Conversational AI: From RAG Prototypes to Domain-Specific Supervision

The Hidden Cost of Embedding

Embedding models don’t get much attention in the cost conversation. The focus is always on the LLM (which model, how many tokens, input vs output pricing). The embedding API bills you on three separate occasions for every interaction with your knowledge base.

The bill nobody talks about

OpenAI’s text-embedding-3-small is cheap per token, which is exactly why the running cost is easy to ignore.

But embeddings aren’t a one-time cost. You pay when you ingest documents. You pay again when you re-ingest after changing your chunking strategy (and you will change it). You pay on every single query, because the user’s question needs embedding before you can search.

For the counselling supervisor project, this meant:

  • Ingestion: 70+ PDFs, chunked and summarised, each summary embedded. Hundreds of chunks.
  • Re-ingestion: Every time I changed chunk sizes, updated the summarisation prompt, or added new documents, the entire corpus got re-embedded.
  • Queries: Every conversation turn that triggered document search embedded the query. During development, that’s dozens of queries per session. In production, it’s every user interaction.

None of these individual costs were large. Together, they added up to a steady drain that scaled with both corpus size and usage.

What I switched to

Ollama running Gemma locally. The setup is straightforward - install Ollama, pull the model, point the application at localhost instead of the OpenAI API.

The code change was minimal. The embedding function signature stays the same: text in, vector out. The only difference is the HTTP endpoint and the model name.

What changed

Cost: Zero. Local compute on hardware I already own. No per-token billing, no API keys, no usage tracking to worry about.

Latency: Slightly slower per embedding on my machine compared to OpenAI’s API. For ingestion, this barely matters - it’s a batch job that runs occasionally. For query-time embedding, the difference is imperceptible. One embedding call at query time adds single-digit milliseconds of overhead.

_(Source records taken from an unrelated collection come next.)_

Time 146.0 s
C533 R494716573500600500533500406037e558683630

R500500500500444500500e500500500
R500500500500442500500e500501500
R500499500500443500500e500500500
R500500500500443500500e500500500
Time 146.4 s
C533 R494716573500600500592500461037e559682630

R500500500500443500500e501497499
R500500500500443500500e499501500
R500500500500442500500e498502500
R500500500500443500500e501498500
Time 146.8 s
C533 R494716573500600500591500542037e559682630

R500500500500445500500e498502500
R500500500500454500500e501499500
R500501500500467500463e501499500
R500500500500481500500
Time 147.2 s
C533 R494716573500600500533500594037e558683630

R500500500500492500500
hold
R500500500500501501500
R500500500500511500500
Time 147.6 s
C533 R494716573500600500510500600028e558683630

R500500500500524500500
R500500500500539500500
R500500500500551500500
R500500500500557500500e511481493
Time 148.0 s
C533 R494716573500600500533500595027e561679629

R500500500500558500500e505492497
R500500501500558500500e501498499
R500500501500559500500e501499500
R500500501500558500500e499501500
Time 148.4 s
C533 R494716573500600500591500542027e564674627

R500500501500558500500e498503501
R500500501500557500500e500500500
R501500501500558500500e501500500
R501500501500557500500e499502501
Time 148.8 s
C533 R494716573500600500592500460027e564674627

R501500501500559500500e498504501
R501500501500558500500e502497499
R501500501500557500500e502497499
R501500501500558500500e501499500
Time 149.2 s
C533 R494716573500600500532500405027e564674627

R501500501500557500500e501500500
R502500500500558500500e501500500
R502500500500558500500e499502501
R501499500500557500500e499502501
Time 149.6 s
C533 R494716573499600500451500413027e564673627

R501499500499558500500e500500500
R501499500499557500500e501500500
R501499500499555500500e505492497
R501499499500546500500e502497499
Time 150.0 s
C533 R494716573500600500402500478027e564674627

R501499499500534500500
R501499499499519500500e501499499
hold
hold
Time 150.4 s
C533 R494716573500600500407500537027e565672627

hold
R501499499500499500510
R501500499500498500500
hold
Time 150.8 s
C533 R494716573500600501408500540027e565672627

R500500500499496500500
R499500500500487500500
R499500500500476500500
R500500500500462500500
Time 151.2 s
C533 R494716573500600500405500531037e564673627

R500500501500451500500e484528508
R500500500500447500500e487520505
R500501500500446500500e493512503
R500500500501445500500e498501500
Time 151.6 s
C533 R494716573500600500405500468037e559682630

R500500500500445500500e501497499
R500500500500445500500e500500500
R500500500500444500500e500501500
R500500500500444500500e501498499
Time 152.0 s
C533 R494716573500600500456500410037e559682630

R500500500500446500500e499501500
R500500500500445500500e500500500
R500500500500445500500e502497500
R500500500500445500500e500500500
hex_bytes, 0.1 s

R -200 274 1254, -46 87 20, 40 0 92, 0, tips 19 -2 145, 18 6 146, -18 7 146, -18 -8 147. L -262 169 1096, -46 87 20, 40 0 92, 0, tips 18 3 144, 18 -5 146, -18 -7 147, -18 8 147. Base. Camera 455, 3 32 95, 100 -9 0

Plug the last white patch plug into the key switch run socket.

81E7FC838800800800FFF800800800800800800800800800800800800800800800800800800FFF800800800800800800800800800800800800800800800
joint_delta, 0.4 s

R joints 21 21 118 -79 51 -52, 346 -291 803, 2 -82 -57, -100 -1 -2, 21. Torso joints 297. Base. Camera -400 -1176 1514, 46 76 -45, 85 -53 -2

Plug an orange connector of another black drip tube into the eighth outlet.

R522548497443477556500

Quality: For this domain - counselling supervision documents, professional standards, clinical guidelines - retrieval quality was comparable. The documents are formal, well-structured English text. This isn’t a case where you need the absolute best embedding model to distinguish subtle semantic differences. The chunk-then-summarise pipeline does the heavy lifting for retrieval quality, not the embedding model.

Deployment: The trade-off is that you need Ollama running wherever the application runs. For a self-hosted tool on my own infrastructure, that’s not a constraint. For a SaaS product serving thousands of users, it would be.

When it makes sense

Local embeddings work well when:

  • You control the deployment environment
  • Your corpus is in a single language with clear, formal text
  • You’re re-ingesting frequently during development
  • The cost savings matter more than squeezing out the last percentage of retrieval quality
  • You want to run fully offline or air-gapped

They’re a poor fit when:

  • You need the absolute best multilingual embedding quality
  • You’re running on infrastructure where you can’t install Ollama (serverless, edge)
  • Your scale is small enough that the OpenAI bill is negligible
  • You need guaranteed uptime without managing local services

For a domain-specific tool with a well-structured knowledge base and a chunk-then-summarise pipeline handling retrieval quality, the embedding model matters less than you’d think. Retrieval quality on this corpus was comparable between the paid and local models.